2.         Absence d'atteinte au droit à la vie privé

[18]           Au chapitre de la violation de la vie privée, Ste-Marie reproche deux incidents aux intimés : d'abord la mise sur écoute des lignes téléphoniques du supermarché et l'interception d'une conversation téléphonique particulière, ensuite la fouille de son véhicule et la subtilisation de certains documents.

a.         Mise sur écoute des lignes téléphoniques et interception d'une conversation

[19]           Le droit au respect de la vie privée est protégé au Québec par une abondance de dispositions qui montrent l'importance que le législateur accorde à sa protection : articles 35 et s. C.c.Q., article 5 de la Charte des droits et libertés de la personne[1], Loi sur la protection des renseignements personnels dans le secteur privé[2], Loi sur l’accès à l’information et la protection des renseignements personnels[3].

[20]           En procédant à la mise sur écoute des lignes téléphoniques du supermarché et en interceptant la conversation téléphonique en cause, les intimés ont-ils violé la vie privée de Ste-Marie et violé les articles 35 C.c.Q. et 5 de la Charte des droits et libertés de la personne? La Cour ne le croit pas.

[21]           En droit du travail, on a décidé déjà que l'interception de communications secrètes du salarié, lorsqu'elles ont lieu au travail, ne constitue pas toujours une violation de sa vie privée : ainsi le salarié qui manigance le détournement de la clientèle de son employeur vers une entreprise concurrente et qui a l’imprudence de manifester son intention dans une conversation téléphonique menée au bureau ne pourrait pas se plaindre de l'interception de cette conversation. Cette dernière ne relève pas en effet de sa vie privée et ne concerne pas des matières qui se rattachent à celle-ci mais porte plutôt sur l’exécution, ou plus exactement la non-exécution ou la violation de son contrat de travail (en l'occurrence sous l'aspect loyauté). La jurisprudence va généralement dans ce sens : voir par exemple les affaires Roy c. Saulnier[4], Compagnie d'assurances Standard Life c. Rouleau[5] et Srivastava c. Hindu Mission of Canada (Quebec) Inc.[6].
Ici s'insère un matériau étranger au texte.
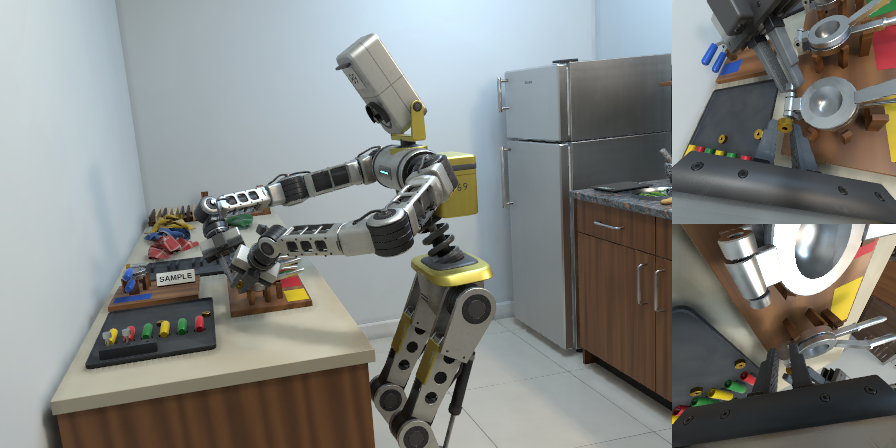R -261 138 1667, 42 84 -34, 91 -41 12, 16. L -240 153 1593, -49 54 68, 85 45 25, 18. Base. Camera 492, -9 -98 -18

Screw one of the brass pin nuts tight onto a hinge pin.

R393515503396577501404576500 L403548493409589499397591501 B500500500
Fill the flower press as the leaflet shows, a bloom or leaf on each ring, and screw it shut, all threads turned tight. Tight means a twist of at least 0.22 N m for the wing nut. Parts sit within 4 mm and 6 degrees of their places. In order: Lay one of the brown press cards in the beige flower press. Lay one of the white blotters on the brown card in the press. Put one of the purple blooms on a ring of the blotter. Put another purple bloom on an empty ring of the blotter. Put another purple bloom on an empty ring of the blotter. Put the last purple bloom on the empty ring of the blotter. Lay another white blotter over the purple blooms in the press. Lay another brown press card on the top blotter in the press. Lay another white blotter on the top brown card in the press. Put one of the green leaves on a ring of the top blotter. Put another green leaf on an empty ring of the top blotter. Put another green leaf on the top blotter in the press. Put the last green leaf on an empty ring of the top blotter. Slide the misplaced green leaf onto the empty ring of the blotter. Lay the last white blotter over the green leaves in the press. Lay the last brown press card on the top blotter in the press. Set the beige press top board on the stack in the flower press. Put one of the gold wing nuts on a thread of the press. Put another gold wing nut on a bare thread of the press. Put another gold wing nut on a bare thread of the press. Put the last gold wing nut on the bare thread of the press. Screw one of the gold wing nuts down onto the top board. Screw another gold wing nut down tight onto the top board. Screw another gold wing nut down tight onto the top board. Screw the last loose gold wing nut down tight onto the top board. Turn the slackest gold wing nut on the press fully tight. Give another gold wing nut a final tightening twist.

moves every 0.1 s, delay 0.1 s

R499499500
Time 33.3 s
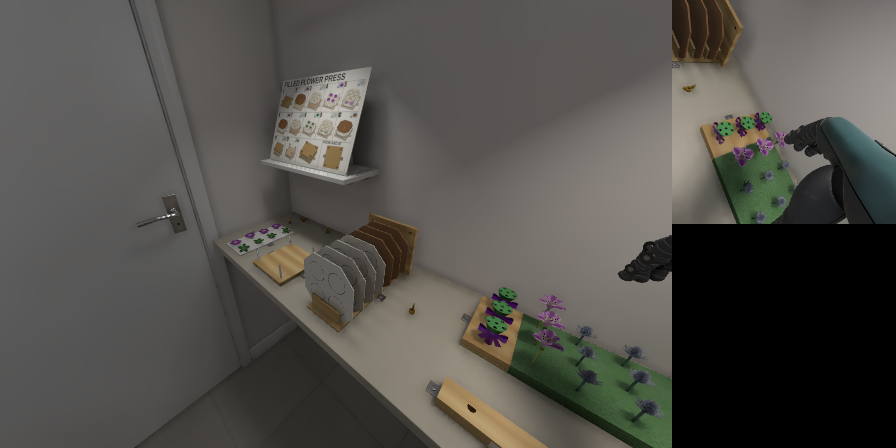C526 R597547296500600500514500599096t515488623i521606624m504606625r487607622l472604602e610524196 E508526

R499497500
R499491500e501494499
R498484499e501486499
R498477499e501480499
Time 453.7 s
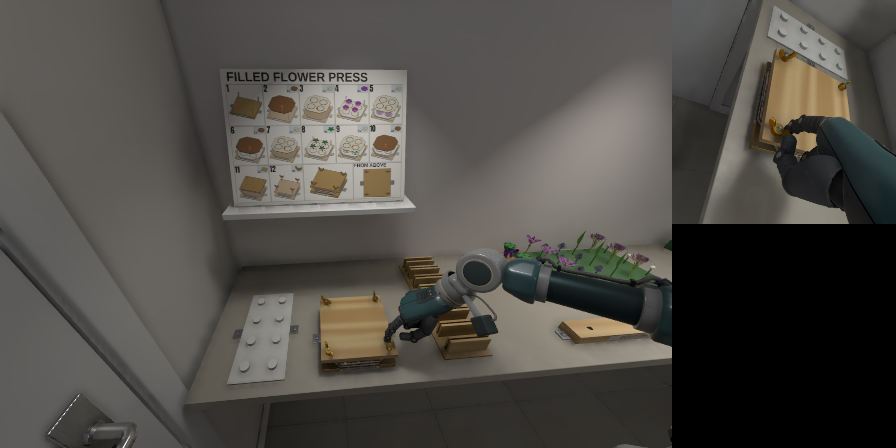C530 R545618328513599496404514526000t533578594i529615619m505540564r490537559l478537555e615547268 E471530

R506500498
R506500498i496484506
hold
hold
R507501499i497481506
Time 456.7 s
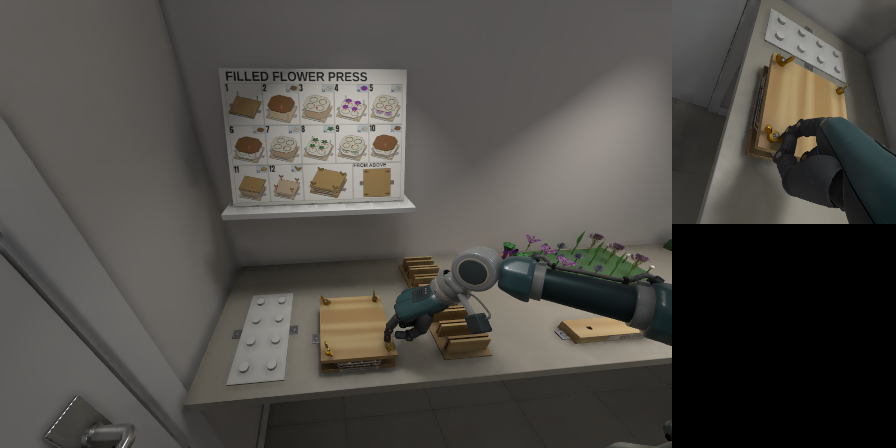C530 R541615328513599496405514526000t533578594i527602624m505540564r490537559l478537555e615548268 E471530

[22]           Par ailleurs, ce dernier arrêt, qui traite de l'interception de conversations téléphoniques, propose que la question de la violation du droit à la vie privée garanti par l'article 5 de la Charte des droits et libertés de la personne (et, pourrait-on ajouter, garanti également par l'article 35 C.c.Q.) soit examinée à la lumière d'une approche multifactorielle dont l'un des éléments importants est l'existence d'une attente subjective en matière de vie privée, attente qui dépend au premier chef de la nature de l'information en cause. Le juge Robert écrit ainsi que :

[71]      […] En effet, je crois que l'emphase doit être mise sur l'attente subjective de la personne face à la conversation, son caractère raisonnable, ainsi que sur la nature de celle-ci. À défaut de qui, il serait très difficile pour quelqu'un de prouver une expectative raisonnable de vie privée quant à tout élément intangible - ne pouvant être grevé d'un droit de propriété.

[72]      Il est possible dans ce cas d'assimiler la conversation téléphonique en cause à un échange d'information entre deux personnes. Dans un tel cas, la nature de l'information ainsi que celle des interlocuteurs deviennent des facteurs importants afin de déterminer si la conversation est protégée par l'article 5 de la charte québécoise. En l'espèce, il est évident que, subjectivement, dans le temple, Sharma s'attendait à pouvoir communiquer de manière privée avec Mme Srivastava au téléphone De plus, les conversations enregistrées étaient de nature privée. Les appelants étaient de bons amis qui partageaient leurs peines et succès par le biais du téléphone. En conséquence, il serait illogique d'affirmer que les appelants n'avaient pas une expectative raisonnable de vie privée quant aux conversations. La nature et le ton des conversations démontrent clairement le contraire[7].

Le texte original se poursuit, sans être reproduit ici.